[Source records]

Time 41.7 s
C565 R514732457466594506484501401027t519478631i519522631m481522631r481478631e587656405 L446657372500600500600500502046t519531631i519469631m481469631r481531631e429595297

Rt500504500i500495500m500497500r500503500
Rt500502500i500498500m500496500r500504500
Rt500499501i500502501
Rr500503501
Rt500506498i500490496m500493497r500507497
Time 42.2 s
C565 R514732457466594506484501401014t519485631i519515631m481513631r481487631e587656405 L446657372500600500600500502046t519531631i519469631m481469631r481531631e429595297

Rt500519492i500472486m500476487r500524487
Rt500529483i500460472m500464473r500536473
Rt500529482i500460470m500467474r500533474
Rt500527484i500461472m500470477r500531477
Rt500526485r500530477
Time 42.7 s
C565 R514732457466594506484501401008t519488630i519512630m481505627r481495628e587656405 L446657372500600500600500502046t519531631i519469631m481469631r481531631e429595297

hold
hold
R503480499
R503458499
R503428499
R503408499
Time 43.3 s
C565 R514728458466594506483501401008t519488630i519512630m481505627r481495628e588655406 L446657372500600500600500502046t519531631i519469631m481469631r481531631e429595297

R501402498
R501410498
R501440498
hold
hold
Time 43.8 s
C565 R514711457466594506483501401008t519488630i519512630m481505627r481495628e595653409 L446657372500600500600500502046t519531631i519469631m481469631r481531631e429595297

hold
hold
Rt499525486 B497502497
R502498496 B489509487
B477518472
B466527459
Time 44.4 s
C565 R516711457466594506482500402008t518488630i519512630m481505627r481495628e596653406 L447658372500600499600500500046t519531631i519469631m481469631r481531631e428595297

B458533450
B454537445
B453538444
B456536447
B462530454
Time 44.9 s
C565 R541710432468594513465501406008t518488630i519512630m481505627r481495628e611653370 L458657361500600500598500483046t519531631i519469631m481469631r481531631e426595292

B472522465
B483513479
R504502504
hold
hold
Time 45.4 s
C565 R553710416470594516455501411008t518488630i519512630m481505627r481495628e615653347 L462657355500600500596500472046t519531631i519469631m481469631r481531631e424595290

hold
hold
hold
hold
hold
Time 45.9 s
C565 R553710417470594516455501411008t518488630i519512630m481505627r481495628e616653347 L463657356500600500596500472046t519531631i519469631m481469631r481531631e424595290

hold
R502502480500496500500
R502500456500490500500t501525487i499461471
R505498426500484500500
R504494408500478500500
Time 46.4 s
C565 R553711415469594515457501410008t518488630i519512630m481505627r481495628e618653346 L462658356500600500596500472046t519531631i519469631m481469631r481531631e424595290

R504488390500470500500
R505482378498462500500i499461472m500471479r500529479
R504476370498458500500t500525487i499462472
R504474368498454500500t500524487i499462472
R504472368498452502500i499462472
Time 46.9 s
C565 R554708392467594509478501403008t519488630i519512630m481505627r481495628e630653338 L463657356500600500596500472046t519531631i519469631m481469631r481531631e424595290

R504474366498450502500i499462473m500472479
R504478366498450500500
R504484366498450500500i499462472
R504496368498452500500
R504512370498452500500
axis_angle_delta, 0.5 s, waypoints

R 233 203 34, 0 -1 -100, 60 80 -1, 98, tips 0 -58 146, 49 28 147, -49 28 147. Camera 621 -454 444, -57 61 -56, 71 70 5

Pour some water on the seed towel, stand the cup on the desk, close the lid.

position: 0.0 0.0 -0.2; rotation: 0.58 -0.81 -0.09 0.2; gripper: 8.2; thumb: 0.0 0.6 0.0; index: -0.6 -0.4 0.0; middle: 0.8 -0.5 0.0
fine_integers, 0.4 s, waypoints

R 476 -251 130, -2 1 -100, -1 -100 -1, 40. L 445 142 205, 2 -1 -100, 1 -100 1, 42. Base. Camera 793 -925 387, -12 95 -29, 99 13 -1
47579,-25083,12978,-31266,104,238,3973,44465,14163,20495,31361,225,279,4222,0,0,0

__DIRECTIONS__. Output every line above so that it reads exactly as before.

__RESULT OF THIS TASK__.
Time 41.7 s
C565 R514732457466594506484501401027t519478631i519522631m481522631r481478631e587656405 L446657372500600500600500502046t519531631i519469631m481469631r481531631e429595297

Rt500504500i500495500m500497500r500503500
Rt500502500i500498500m500496500r500504500
Rt500499501i500502501
Rr500503501
Rt500506498i500490496m500493497r500507497
Time 42.2 s
C565 R514732457466594506484501401014t519485631i519515631m481513631r481487631e587656405 L446657372500600500600500502046t519531631i519469631m481469631r481531631e429595297

Rt500519492i500472486m500476487r500524487
Rt500529483i500460472m500464473r500536473
Rt500529482i500460470m500467474r500533474
Rt500527484i500461472m500470477r500531477
Rt500526485r500530477
Time 42.7 s
C565 R514732457466594506484501401008t519488630i519512630m481505627r481495628e587656405 L446657372500600500600500502046t519531631i519469631m481469631r481531631e429595297

hold
hold
R503480499
R503458499
R503428499
R503408499
Time 43.3 s
C565 R514728458466594506483501401008t519488630i519512630m481505627r481495628e588655406 L446657372500600500600500502046t519531631i519469631m481469631r481531631e429595297

R501402498
R501410498
R501440498
hold
hold
Time 43.8 s
C565 R514711457466594506483501401008t519488630i519512630m481505627r481495628e595653409 L446657372500600500600500502046t519531631i519469631m481469631r481531631e429595297

hold
hold
Rt499525486 B497502497
R502498496 B489509487
B477518472
B466527459
Time 44.4 s
C565 R516711457466594506482500402008t518488630i519512630m481505627r481495628e596653406 L447658372500600499600500500046t519531631i519469631m481469631r481531631e428595297

B458533450
B454537445
B453538444
B456536447
B462530454
Time 44.9 s
C565 R541710432468594513465501406008t518488630i519512630m481505627r481495628e611653370 L458657361500600500598500483046t519531631i519469631m481469631r481531631e426595292

B472522465
B483513479
R504502504
hold
hold
Time 45.4 s
C565 R553710416470594516455501411008t518488630i519512630m481505627r481495628e615653347 L462657355500600500596500472046t519531631i519469631m481469631r481531631e424595290

hold
hold
hold
hold
hold
Time 45.9 s
C565 R553710417470594516455501411008t518488630i519512630m481505627r481495628e616653347 L463657356500600500596500472046t519531631i519469631m481469631r481531631e424595290

hold
R502502480500496500500
R502500456500490500500t501525487i499461471
R505498426500484500500
R504494408500478500500
Time 46.4 s
C565 R553711415469594515457501410008t518488630i519512630m481505627r481495628e618653346 L462658356500600500596500472046t519531631i519469631m481469631r481531631e424595290

R504488390500470500500
R505482378498462500500i499461472m500471479r500529479
R504476370498458500500t500525487i499462472
R504474368498454500500t500524487i499462472
R504472368498452502500i499462472
Time 46.9 s
C565 R554708392467594509478501403008t519488630i519512630m481505627r481495628e630653338 L463657356500600500596500472046t519531631i519469631m481469631r481531631e424595290

R504474366498450502500i499462473m500472479
R504478366498450500500
R504484366498450500500i499462472
R504496368498452500500
R504512370498452500500
axis_angle_delta, 0.5 s, waypoints

R 233 203 34, 0 -1 -100, 60 80 -1, 98, tips 0 -58 146, 49 28 147, -49 28 147. Camera 621 -454 444, -57 61 -56, 71 70 5

Pour some water on the seed towel, stand the cup on the desk, close the lid.

position: 0.0 0.0 -0.2; rotation: 0.58 -0.81 -0.09 0.2; gripper: 8.2; thumb: 0.0 0.6 0.0; index: -0.6 -0.4 0.0; middle: 0.8 -0.5 0.0
fine_integers, 0.4 s, waypoints

R 476 -251 130, -2 1 -100, -1 -100 -1, 40. L 445 142 205, 2 -1 -100, 1 -100 1, 42. Base. Camera 793 -925 387, -12 95 -29, 99 13 -1
47579,-25083,12978,-31266,104,238,3973,44465,14163,20495,31361,225,279,4222,0,0,0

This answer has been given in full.